While the two major political parties have a monopoly on candidates and offices, at least one notable independent is running in the primary: Chris Vance.
A former state legislator, King County Council member and chairman of the Washington State Republican Party, Vance left the GOP in protest of Donald Trump. After the 2016 election, he unsuccessfully tried to foster a centrist independent party.
Vance is challenging Sen. Phil Fortunato, R-Auburn, a member of the conservative Freedom Caucus. Fortunato has so far raised $73,373, Vance $37,836. Another independent candidate in that race, Clifford Knopik, has not reported raising any funds.
Key House races
The August primary results will gauge whether Democratic gains are holding on in areas that were highly competitive in the pre- and early-Trump presidency years.
Those places include the Issaquah area’s 5th District and the 30th District around Federal Way in King County, the Tacoma-area’s 28th District in Pierce County, and the 44th District in Snohomish County. All those House seats are now in Democratic hands, many by wide margins in recent elections.
For Republicans to capture the House, which Democrats control 57 to 41, some of those seats would almost certainly have to flip back to the GOP.
But Republicans like their chances at the two House seats in Whatcom County’s 42nd District, including the seat being vacated by Shewmake as she runs for Senate.
The Democrat considered most vulnerable this year is Rep. Dave Paul, D-Oak Harbor and director of community relations at Skagit Valley College.
Paul won election to the 10th district – which includes Island County and parts of Snohomish and Skagit counties – in 2018 and 2020, each time by fewer than 750 votes. In that latter election, the voters in the 10th District split their ticket, voting for President Joe Biden and Loren Culp, Inslee’s Republican challenger.
Paul this year sponsored successful legislation making tweaks to Washington’s long-term care program, which has faced concerns and criticism. In an interview he touted his work boosting funding for state ferries and for a change this year that will allow high school students to take college-level classes in the summer through the Running Start program.
He wants to do more about inflation, he said, and would have preferred that Democratic leaders had acted on some ideas this year, like a proposed sales-tax holiday – which never moved forward – around the start of the school year.
Paul also wants lawmakers to expand a new tax-credit program for low-income families.
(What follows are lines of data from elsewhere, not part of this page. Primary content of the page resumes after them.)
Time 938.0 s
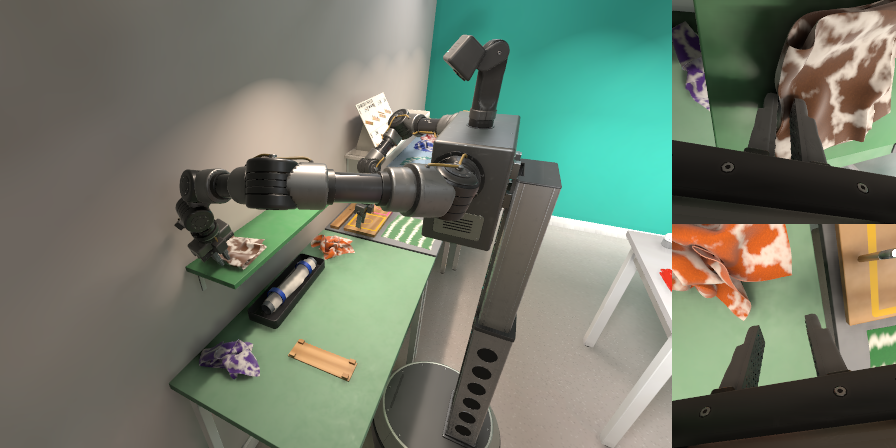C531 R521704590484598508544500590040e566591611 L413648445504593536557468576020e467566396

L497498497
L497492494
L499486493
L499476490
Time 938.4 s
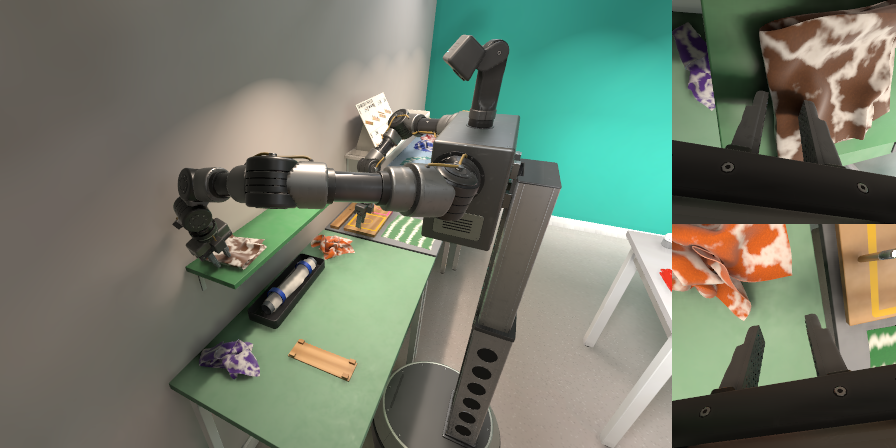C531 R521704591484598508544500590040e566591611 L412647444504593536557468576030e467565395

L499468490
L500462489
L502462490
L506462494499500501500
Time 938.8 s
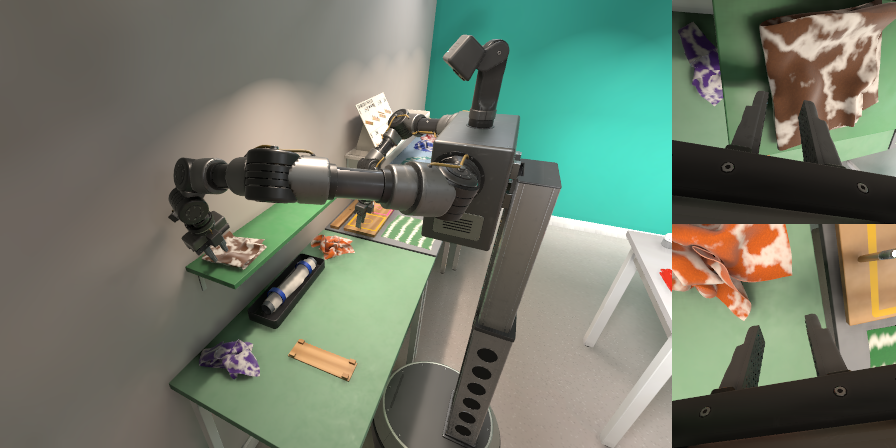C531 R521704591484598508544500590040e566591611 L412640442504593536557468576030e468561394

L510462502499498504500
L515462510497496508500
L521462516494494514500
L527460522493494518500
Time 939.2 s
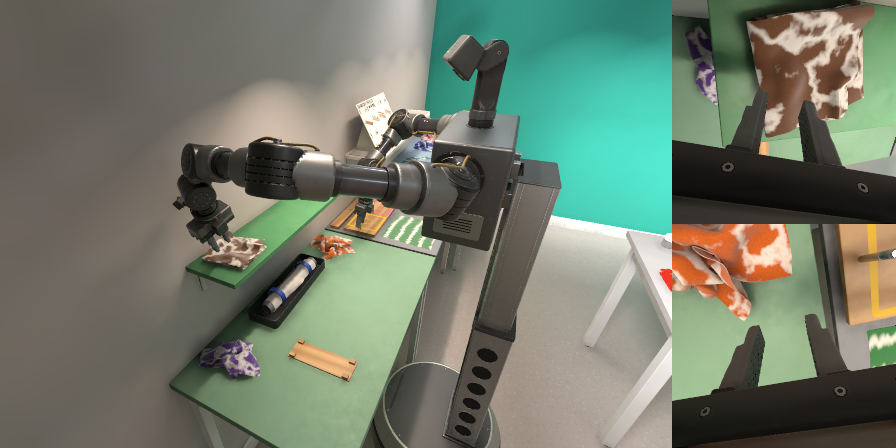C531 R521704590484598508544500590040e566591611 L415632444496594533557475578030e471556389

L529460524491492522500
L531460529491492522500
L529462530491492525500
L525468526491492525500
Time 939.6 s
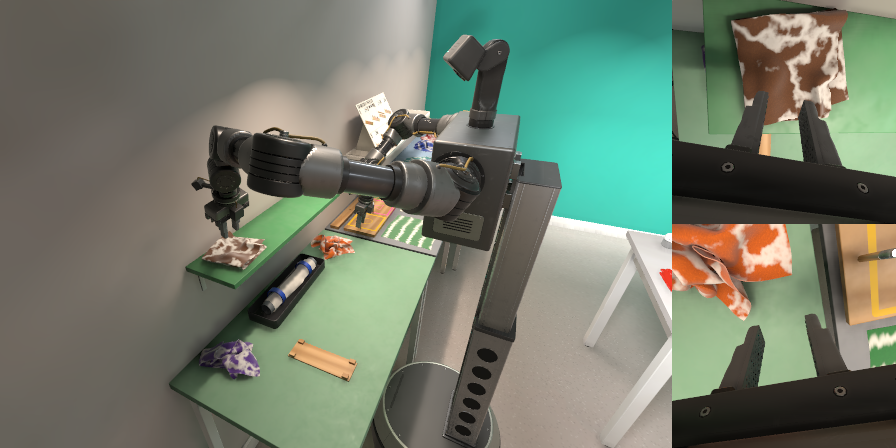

Legislators talked about doing that this year before dropping the idea.
“I can’t do a lot about a Russian dictator invading Ukraine, but maybe in the next session we can talk about expanding the Working Families Tax Credit,” he said.
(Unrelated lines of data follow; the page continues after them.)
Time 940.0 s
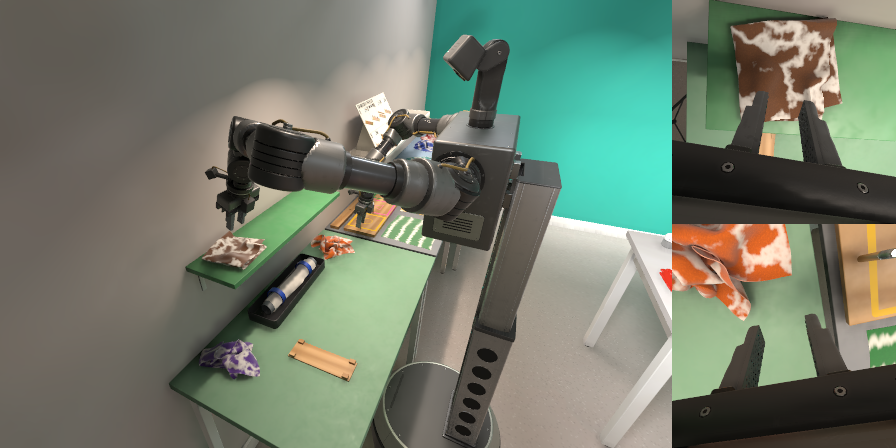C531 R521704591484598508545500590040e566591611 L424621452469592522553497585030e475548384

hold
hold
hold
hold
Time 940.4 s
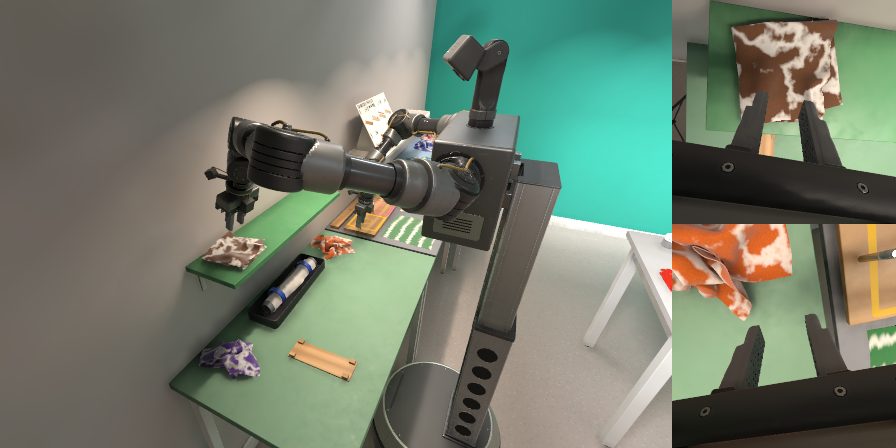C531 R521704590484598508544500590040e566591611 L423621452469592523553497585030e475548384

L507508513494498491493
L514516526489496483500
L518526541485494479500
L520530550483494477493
Paul faces a challenge by Republican Karen Lesetmoe, whose Facebook and campaign pages describe her as a real estate broker and veteran of the U.S. Navy who was born in the Philippines and came to America when she was 6 years old.
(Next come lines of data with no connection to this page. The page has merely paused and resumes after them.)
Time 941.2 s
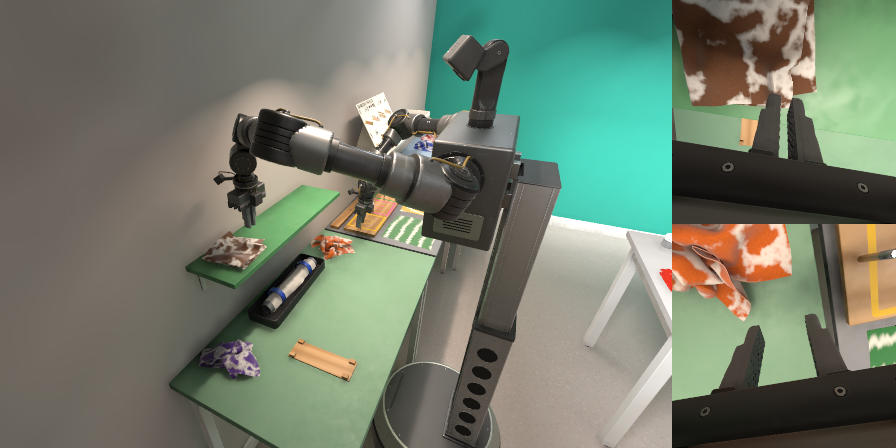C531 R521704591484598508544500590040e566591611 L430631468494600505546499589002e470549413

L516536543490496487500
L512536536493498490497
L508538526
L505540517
Lesetmoe couldn’t be reached for comment, but her campaign page advocates lower taxes, support for law enforcement, and limiting the executive authority for special emergencies that Gov. Jay Inslee continues to use amid the COVID-19 pandemic.
Heimlich, the state Republican Party chairman, noted that Democrats this year didn’t put up candidates for one House race in the Puyallup area’s 25th District and for another House race and a Senate race in Spokane’s 6th District. Democrats had made a hard – and ultimately unsuccessful – push in recent years to win in those districts.
But Podlodowski, the Democratic Party chair, said Democrats see an opportunity to flip the other 10th District House seat. There, Rep. Greg Gilday, R-Camano – who bested a challenger in 2020 by fewer than 900 votes – faces a challenge from Democrat Clyde Shavers.
"We’re organized, we’re resolute and we’re doing the work," said Podlodowski.
CORRECTION: Randall and Young have raised $700,000 so far. That number has been corrected from a previous version of this story.